Cayucos al asalto
JUAN MANUEL DE PRADASIN entrar a discutir la inepcia del Gobierno -ya

SIN entrar a discutir la inepcia del Gobierno -ya sobradamente glosada- en la llamada «crisis de los cayucos», que durante las últimas semanas ha convertido las costas de las Islas Canarias en las más concurridas de Europa desde que los aliados se lanzaran al desembarco de Normandía, quisiera reflexionar sobre otros asuntos ligados al fenómeno de la inmigración masiva. El primero atañe a la inexistente o casi nula cooperación de la llamada cínicamente Unión Europea, que en estos días vuelve a mostrar su verdadera naturaleza de gatuperio de mercaderes. Pues, más allá de que la legislación permisiva del Gobierno español pueda actuar como reclamo sobre esas masas de senegaleses que diariamente se lanzan al mar en cayuco, convendría reconocer que lo que verdaderamente impulsa a las mafias que organizan tales singladuras es la situación geográfica de España. Si, por ejemplo, mañana Dinamarca decidiera plagiar la irresponsable legislación española, no imagino a los senegaleses que desde Mauritania se lanzan a la conquista de las Islas Canarias circunnavegando el continente europeo hasta avistar la sirenita del puerto de Copenhague; tampoco a los marroquíes que cruzan el Estrecho de Gibraltar casi a nado. De modo que no nos dejemos cegar por la pasión política: las legiones del hambre eligen España porque es la puerta de Europa, antes que por cualquier otro acicate de tipo legal. Aunque también habría que especificar que si esta situación ignominiosa hubiese alcanzado su apogeo cuando gobernaba la que hoy es facción opositora, ya tendríamos a todos los intelectuales e intelectualas del Canon con el estoque desenvainado.
Esos senegaleses vienen a Europa, convocados por el reclamo de su riqueza. Si, por ejemplo, a los senagaleses se les invitara a elegir entre España y Francia, muchos escogerían esta segunda opción, aunque sólo fuera porque el conocimiento del idioma les favorece; y otro tanto podría decirse de los marroquíes. Esos vuelos de la vergüenza que el Gobierno organiza de matute para descongestionar las hospederías canarias de senagaleses, con destino infalible a regiones (perdón, autonomías) gobernadas por la facción opositora, deberían en realidad dirigirse a todos y cada uno de los países miembros de la Unión Europea.
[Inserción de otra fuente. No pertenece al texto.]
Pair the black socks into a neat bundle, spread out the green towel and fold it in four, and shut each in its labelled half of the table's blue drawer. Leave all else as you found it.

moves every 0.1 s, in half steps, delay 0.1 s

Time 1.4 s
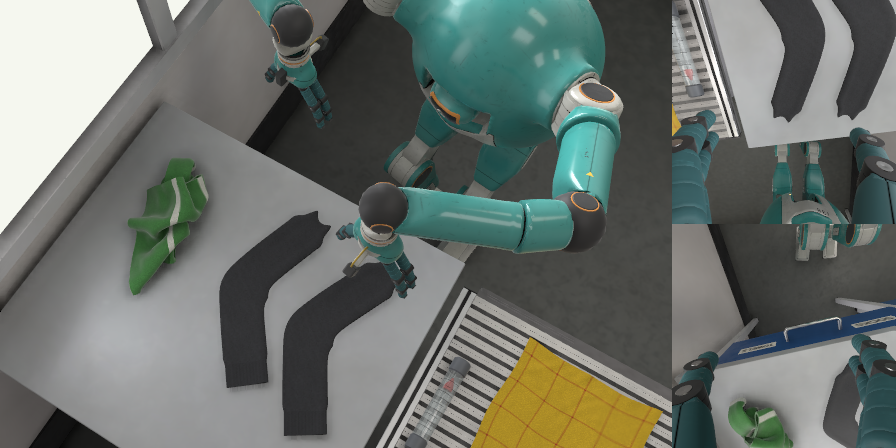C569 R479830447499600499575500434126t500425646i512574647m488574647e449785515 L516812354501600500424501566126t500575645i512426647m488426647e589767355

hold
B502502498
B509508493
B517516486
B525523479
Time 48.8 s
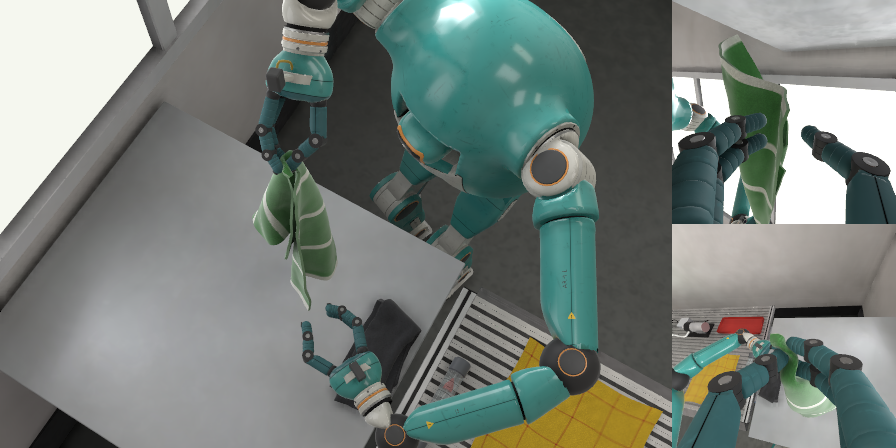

En esta ocasión, y sin que sirva de precedente, la vicepresidenta Fernández de la Vega (que ha vuelto de las vacaciones como un tizón de morena, quizá para que no se le note el cabreo) tiene razón: nos hallamos ante un problema que compete a la Unión Europea. Pero ya sabíamos que la Unión Europea era un contubernio de países ricos atrincherados en su riqueza que, de vez en cuando, acogen indulgentemente en su seno algún primo menesteroso, con la esperanza de poder subirlo al tren del dinero y seguir así incrementando su riqueza. Cuando se trata de apencar con un problema que incumbe a la Unión Europea como zoco de opulencia, ya vemos con qué desparpajo dejan los demás Estados miembros que se las espulgue el Estado que padece en sus carnes el problema.
A la postre, este espectáculo de los cayucos al asalto nos enfrenta a un asunto moral de primera magnitud. ¿A quién corresponde la riqueza y el uso de los bienes? Si aceptamos -como sostiene la doctrina social de la Iglesia- que la riqueza tiene como fin primordial el sustento del género humano y que, por lo tanto, su destino último es universal, y que todos los hombres tienen derecho a disfrutarla equitativamente, y que existe un principio de uso común de los bienes, parece justo que esas legiones del hambre luchen por pegarle un mordisco a nuestra abundancia chorreante y derrochona. Y contra ese fenómeno imparable no valen legislaciones más o menos restrictivas, ni convertir Europa en una fortaleza en derredor de su opulencia. O globalizamos la riqueza o esto acabará estallando; y cuando digo «esto» no me refiero tan sólo a un Gobierno que evacua leyes ineptas.